Flowchart showing participant screening and the experimental protocol

Statistical analysis

Descriptive statistics were used to describe demographics. The independent t-test was employed to determine the differences in age, height, weight, MMSS, MoCA, BMI and Abdominal circumference between LBP and control groups. Chi-square test was employed to determine the between-group difference in the falls in the past 12 months. In the present study significant between-group differences, were showed in both BMI and abdominal circumference (Table 1). Because these two parameters were associated with cognition and balance [26, 27], so BMI and abdominal circumference were used as covariates in the statistical analysis. By adjusting the covariates of BMI and abdominal circumference, the data of postural and cognitive performance in the single or dual tasks were assessed using a mixed model analysis of covariance. For the postural performance, the within-participant factors were postural difficulties (eyes-open, eyes-closed, or one-leg stance) and cognitive difficulties (none, auditory arithmetic task, or serial-7 s arithmetic task), and the between-participant factor was group (LBP or control group). Dependent variables were the mean values of three trials of all COP parameters in each condition and cognitive-task accuracy. For the cognitive performance, the within-participant factors were postural difficulties (eyes-open, eyes-closed, or one-leg stance) and cognitive difficulties (auditory arithmetic task, or serial-7 s arithmetic task), and the between-participant factor was group (LBP or control group). Dependent variables were the accuracy rates in cognitive tasks of different postural tasks. Post hoc pairwise comparisons with the Bonferroni adjustment were applied for significant main or interaction effects. The Greenhouse–Geisser correction was used if Mauchly’s test of sphericity was violated. Analysis of covariance (ANCOVA) with the covariates of BMI and abdominal circumference was conducted to test cognitive performance in the single or dual tasks. Studies have shown that the sway length and sway area are valid fall-risk predictors and a holistic analysis of postural stability [28, 29]. The sway area and sway length were selected to explore the associations between the COP parameters and the number of falls. P < 0.05 was considered significant in all statistical tests. Data were analyzed using SPSS v23.0 (IBM, Armonk, NY, USA).

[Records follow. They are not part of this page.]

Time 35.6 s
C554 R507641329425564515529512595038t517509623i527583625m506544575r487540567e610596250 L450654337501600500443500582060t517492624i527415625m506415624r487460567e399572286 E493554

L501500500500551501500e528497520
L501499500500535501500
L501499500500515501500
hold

Table 1 Demographic characteristics of the two groups

Results

Participants

Twenty patients with LBP (LBP group) and twenty healthy individuals (control group) were recruited in the present study. All study participants were female and right-handed. There were no significant differences in age, weight, or height between two groups (P ≥ 0.05 for all) (Table 1). However, the LBP group had significantly higher BMI and abdominal circumference, and more falls in the previous 12 months (Table 1).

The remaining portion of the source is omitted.